Multiple myeloma bone disease (MMDB) is a devastating clinical manifestation of multiple myeloma associated with excessive bone osteolysis, which results from enhanced osteoclastogenesis and suppression of bone marrow stromal cell (BMSC) differentiation into osteoblasts. Impaired osteogenesis and functional alterations of myeloma-exposed BMSCs (MM-BMSCs) during the course of disease evolution significantly contribute to myeloma growth, metastasis, and chemoresistance. This review highlights new studies demonstrating that epigenetic modalities including chromatin-mediated gene silencing and non-coding RNA contribute to pathogenesis of MM-BMSCs.

Recent Findings

Inhibitors targeting histone-modifying enzymes EZH2, JMJD3, HDACs, and BET proteins have been successfully used to revert osteogenic suppression of MM-BMSCs.

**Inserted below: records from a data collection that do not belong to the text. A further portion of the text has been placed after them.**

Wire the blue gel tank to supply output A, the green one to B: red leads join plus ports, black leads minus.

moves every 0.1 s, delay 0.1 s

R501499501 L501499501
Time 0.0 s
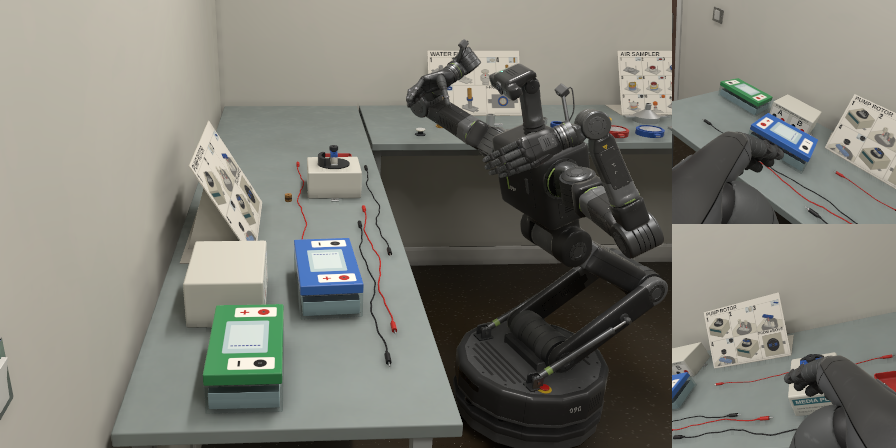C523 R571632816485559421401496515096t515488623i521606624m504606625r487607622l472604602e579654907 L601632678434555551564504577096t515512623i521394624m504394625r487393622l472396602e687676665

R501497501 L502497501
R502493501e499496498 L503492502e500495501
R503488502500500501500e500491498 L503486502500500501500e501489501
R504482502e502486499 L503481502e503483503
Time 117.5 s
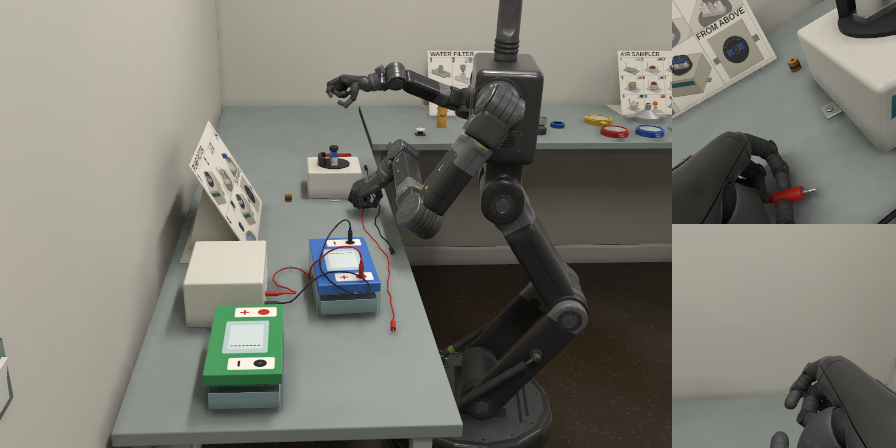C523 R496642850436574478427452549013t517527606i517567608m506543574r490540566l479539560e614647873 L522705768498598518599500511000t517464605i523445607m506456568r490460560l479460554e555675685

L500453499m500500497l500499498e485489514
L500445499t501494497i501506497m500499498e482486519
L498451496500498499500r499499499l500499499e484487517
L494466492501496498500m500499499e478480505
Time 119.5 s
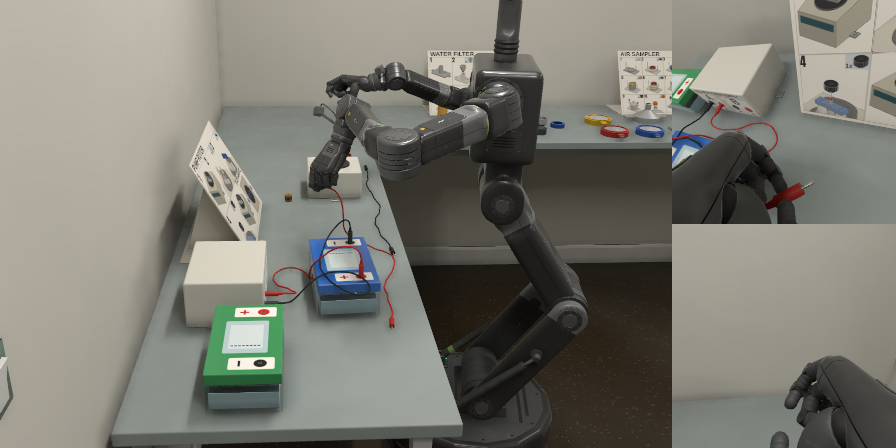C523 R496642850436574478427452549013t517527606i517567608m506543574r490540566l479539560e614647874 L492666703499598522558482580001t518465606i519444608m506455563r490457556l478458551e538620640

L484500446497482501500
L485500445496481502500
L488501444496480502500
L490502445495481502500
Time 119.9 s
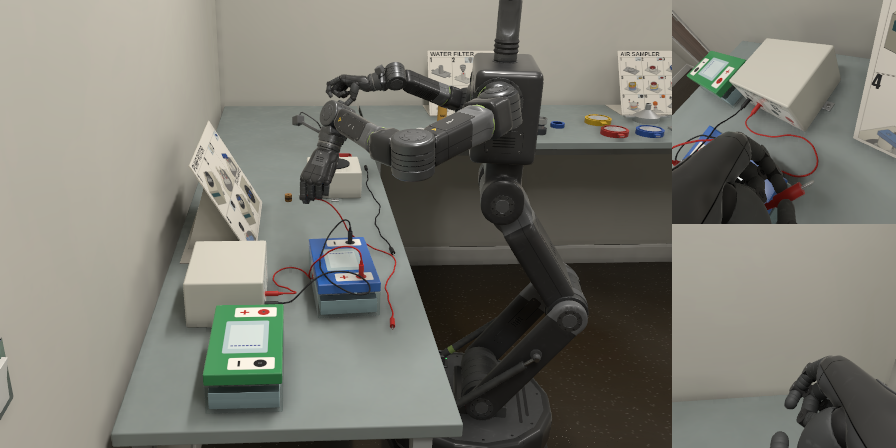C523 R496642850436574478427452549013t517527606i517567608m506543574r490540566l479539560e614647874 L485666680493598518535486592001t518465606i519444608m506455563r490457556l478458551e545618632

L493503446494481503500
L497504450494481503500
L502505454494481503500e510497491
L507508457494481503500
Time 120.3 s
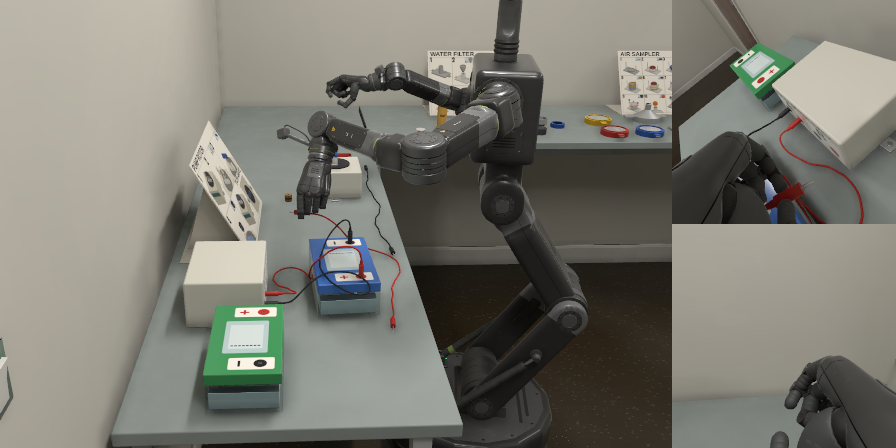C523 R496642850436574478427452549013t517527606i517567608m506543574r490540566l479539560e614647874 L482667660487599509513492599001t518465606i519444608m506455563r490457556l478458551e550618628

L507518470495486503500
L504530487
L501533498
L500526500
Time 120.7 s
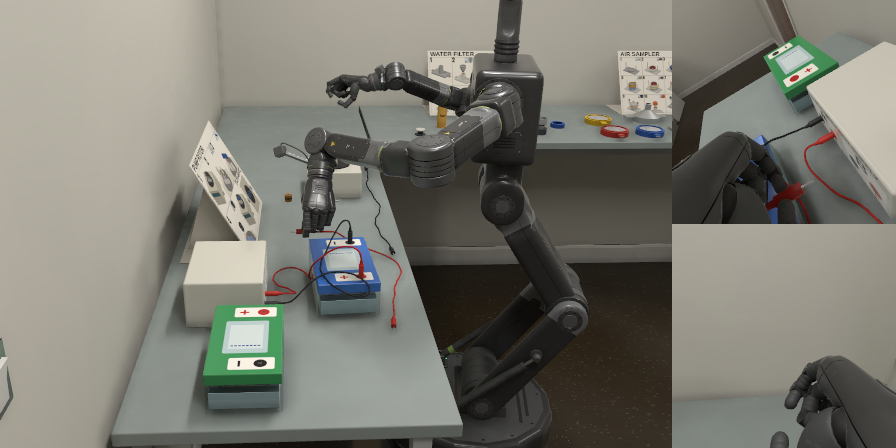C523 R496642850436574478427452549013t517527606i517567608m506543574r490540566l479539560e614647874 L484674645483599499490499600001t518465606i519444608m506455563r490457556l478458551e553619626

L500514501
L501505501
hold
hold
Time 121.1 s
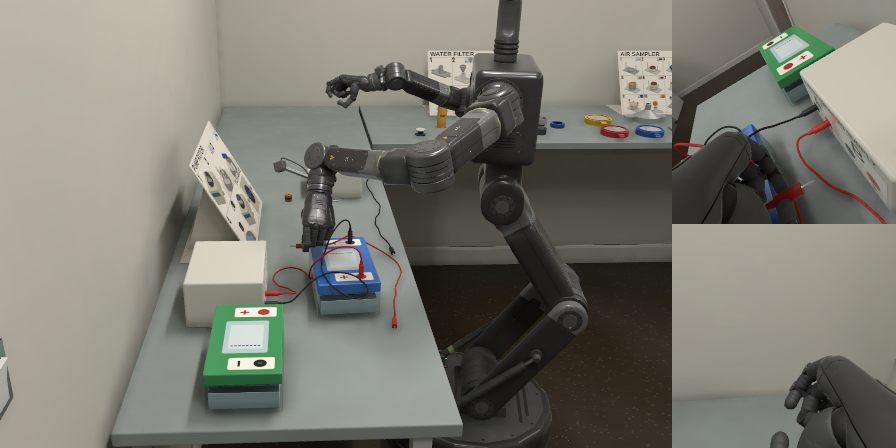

Aberrant expression of non-coding RNA cause functional changes associated with senescence, osteogenic suppression, and tumor-promoting phenotype of MM-BMSCs.

Summary

Epigenetic events guiding transformations of the surrounding BMSC compartments are ultimately linked to disease onset and progression and open new therapeutic opportunity to target dissemination of MM tumors and reliably repair bone lesions.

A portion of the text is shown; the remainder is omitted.